Cette femme, nous craignons pour elle qu’elle ne soit dans le péché et qu’elle n’en subisse des représailles et qu’elle ne tombe dans les problèmes. Il incombe à cette femme de craindre Allâh عز وجل. Il est permis à la femme mouhâjirah de voyager sans mahrâm tant qu’elle sort du pays où elle se trouvait pour se rendre dans un pays d’islâm. Une fois qu’elle y est parvenue, elle doit trouver quelqu’un pour se marier de façon légiférée. Qu’il devienne un mahrâm pour elle, qui s’occupe d’elle et la prenne en charge et lui permette de préserver sa chasteté. Quant au fait qu’elle soit tout le temps en déplacement, elle dit « je veux l’Égypte », elle s’y installe quelques mois, puis elle dit « ça ne me plait pas, je veux aller au Yémen », elle y reste quelques années, puis elle dit « le Yémen a changé, ça ne me plait plus, je veux aller en Arabie Saoudite » et elle se rend en Saoudie puis elle dit « ce n’est pas bien ici, je veux les Émirats » et ainsi de suite, et tout cela sans mahrâm, ce n’est pas permis.

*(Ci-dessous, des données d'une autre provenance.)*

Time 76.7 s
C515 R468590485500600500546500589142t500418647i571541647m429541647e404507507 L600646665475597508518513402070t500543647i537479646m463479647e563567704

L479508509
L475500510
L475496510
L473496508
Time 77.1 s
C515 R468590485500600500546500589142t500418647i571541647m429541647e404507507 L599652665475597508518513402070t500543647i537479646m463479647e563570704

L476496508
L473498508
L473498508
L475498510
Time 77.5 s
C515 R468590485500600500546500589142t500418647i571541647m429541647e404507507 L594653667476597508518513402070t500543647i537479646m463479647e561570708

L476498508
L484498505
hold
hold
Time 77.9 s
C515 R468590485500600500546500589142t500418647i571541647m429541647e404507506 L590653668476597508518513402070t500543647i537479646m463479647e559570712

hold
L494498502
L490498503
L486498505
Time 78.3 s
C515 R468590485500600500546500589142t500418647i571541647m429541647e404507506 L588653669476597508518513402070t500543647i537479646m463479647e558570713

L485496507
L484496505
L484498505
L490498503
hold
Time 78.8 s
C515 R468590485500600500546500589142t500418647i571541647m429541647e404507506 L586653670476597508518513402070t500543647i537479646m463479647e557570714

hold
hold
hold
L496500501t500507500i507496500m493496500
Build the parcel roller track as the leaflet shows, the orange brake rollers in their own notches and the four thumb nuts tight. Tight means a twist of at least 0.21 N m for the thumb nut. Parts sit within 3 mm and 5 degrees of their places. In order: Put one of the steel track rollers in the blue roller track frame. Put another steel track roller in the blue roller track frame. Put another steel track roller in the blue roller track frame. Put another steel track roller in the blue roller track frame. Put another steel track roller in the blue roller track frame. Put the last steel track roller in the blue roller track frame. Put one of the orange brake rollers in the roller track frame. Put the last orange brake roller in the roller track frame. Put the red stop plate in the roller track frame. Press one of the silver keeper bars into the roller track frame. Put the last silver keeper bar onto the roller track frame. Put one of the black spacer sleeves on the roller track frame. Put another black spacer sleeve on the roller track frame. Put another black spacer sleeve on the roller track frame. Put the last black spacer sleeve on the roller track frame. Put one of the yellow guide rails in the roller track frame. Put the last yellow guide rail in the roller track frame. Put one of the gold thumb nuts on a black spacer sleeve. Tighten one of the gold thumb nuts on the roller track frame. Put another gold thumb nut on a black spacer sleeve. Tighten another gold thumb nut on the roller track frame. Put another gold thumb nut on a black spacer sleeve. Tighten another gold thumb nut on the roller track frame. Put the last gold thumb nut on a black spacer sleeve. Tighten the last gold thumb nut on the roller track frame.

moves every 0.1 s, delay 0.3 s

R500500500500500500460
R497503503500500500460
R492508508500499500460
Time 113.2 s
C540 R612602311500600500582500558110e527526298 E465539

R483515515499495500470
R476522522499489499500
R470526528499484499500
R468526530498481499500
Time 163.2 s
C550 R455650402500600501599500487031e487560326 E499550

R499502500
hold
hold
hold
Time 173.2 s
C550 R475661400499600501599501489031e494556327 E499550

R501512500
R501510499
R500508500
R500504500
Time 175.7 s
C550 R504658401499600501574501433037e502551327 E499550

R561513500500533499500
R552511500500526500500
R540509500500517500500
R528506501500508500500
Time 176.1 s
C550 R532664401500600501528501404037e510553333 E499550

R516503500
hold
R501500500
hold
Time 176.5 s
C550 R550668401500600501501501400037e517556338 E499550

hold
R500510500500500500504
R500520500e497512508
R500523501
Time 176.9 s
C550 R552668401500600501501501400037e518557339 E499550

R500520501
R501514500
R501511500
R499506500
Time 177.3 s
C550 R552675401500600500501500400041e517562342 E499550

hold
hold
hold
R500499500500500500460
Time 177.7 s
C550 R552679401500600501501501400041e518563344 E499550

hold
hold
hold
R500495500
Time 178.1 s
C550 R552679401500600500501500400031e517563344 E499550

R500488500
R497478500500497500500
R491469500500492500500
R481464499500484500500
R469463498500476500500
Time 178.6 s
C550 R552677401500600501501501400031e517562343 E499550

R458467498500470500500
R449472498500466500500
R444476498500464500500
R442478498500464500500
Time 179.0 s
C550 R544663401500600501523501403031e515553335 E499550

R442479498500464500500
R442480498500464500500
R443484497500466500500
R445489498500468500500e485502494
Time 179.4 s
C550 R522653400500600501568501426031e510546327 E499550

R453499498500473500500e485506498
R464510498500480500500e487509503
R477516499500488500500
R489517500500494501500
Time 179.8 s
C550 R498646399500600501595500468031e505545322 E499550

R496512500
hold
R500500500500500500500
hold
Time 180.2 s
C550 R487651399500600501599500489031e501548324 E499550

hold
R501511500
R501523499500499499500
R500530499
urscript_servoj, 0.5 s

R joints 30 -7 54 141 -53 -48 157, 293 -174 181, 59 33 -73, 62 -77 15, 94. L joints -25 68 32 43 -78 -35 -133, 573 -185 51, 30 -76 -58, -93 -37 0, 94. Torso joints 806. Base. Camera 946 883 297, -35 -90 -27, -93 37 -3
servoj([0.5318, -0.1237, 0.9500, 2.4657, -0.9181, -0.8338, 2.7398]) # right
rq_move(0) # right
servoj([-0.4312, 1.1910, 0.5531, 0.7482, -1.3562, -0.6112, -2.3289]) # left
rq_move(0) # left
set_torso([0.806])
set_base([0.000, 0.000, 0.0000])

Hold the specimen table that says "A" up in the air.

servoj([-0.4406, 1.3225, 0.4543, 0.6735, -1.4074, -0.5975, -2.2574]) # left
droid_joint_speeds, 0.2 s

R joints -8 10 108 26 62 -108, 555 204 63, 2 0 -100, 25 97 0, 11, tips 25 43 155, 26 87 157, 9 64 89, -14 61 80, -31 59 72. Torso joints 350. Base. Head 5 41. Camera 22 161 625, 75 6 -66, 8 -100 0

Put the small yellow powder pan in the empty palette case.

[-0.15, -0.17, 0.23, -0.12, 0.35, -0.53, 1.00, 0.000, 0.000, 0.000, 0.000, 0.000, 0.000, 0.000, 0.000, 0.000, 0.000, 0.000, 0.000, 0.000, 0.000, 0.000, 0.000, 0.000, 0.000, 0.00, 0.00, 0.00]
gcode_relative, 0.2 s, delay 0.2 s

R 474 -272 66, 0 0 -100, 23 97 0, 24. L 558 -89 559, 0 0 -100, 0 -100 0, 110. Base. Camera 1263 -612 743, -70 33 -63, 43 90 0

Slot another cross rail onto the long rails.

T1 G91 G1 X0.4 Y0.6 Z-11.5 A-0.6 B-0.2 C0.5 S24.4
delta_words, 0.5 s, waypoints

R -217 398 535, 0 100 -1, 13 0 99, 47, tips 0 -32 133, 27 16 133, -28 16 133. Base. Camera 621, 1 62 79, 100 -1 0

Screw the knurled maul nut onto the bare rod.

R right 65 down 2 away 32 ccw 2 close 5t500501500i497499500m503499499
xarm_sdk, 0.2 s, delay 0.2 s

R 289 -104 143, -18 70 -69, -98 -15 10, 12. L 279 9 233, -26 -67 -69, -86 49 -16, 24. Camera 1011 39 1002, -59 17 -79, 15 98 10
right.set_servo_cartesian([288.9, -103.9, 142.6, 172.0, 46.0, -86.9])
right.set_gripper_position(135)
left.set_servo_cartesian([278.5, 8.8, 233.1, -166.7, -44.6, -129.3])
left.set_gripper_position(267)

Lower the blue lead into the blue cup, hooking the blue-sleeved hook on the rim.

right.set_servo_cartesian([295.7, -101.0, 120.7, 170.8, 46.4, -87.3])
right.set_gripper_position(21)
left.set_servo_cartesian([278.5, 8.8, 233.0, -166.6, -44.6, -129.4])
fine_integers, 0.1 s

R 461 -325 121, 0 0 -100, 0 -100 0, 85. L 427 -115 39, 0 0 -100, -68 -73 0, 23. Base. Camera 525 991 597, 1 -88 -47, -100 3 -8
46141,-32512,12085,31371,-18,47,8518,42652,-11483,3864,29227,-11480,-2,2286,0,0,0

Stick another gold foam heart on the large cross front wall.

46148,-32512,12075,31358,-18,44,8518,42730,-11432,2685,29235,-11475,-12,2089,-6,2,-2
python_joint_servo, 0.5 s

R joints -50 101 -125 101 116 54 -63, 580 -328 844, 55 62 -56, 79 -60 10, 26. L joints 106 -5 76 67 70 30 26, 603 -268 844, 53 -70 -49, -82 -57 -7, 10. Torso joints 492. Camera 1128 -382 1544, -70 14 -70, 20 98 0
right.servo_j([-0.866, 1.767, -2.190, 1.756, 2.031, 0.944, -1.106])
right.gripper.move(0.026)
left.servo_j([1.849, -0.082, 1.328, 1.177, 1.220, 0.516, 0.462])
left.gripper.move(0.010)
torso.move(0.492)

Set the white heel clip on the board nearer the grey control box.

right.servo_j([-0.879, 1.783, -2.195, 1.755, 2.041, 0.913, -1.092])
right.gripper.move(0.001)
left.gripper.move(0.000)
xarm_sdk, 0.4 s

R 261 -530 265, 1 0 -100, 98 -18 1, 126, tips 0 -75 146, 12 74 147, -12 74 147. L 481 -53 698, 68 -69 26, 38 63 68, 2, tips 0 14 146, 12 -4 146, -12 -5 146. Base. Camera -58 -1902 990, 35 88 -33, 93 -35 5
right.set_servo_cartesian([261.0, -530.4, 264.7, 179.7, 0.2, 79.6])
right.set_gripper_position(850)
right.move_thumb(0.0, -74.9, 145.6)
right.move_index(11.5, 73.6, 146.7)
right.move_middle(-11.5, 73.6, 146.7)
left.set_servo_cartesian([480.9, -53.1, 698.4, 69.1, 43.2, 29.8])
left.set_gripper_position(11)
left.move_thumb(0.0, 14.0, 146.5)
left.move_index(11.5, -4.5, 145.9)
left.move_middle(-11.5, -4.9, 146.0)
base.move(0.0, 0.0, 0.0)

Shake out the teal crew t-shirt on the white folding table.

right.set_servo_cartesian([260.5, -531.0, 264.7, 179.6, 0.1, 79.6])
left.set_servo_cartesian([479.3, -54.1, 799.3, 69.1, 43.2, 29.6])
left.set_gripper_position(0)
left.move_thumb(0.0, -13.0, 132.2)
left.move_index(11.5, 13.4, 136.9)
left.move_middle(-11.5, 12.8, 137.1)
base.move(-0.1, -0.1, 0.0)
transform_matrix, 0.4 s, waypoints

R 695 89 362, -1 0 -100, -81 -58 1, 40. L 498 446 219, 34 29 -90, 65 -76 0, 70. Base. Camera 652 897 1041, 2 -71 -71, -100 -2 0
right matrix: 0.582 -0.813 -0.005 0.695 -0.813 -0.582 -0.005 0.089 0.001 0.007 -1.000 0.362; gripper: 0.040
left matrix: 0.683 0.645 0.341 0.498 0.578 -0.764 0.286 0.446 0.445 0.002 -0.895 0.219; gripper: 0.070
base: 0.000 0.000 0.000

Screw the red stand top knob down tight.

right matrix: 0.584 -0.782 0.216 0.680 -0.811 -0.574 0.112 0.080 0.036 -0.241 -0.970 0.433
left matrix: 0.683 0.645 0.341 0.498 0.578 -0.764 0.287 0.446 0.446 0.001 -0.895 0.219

Ce n’est pas permis. Si elle parvient au pays d’islâm qu’elle souhaitait[1] alors elle y reste. Et si elle veut voyager, elle doit trouver un mahrâm de façon légiférée. Et qu’elle délaisse ces idées (à propos du mari) « je veux ceci, je veux cela, je veux (un prétendant) de telle apparence… » Il se peut que cela lui porte préjudice et autre…

Audio

Traduit par Abou Taymiyah Khalîl al Martinîky

  1. J’avais posé une question similaire à notre noble cheikh Mohammed Ibn Hizâm à propos de la mouhâjirah en Égypte qui souhaitait quitter le pays, ne s’y sentant plus en sécurité (pour sa personne et non craignant d’être expulsée) à cause des événements qui s’y sont produits. Il a dit que cela restait un pays d’islam et qu’elle devait y rester tant qu’elle n’avait pas de mahrâm pour voyager, et qu’elle reste dans son foyer pour se préserver et que les frères s’entraident avec elle pour ses besoins à l’extérieur jusqu’à ce qu’elle se marie (ou qu’un de ses mahrâms se rende auprès d’elle).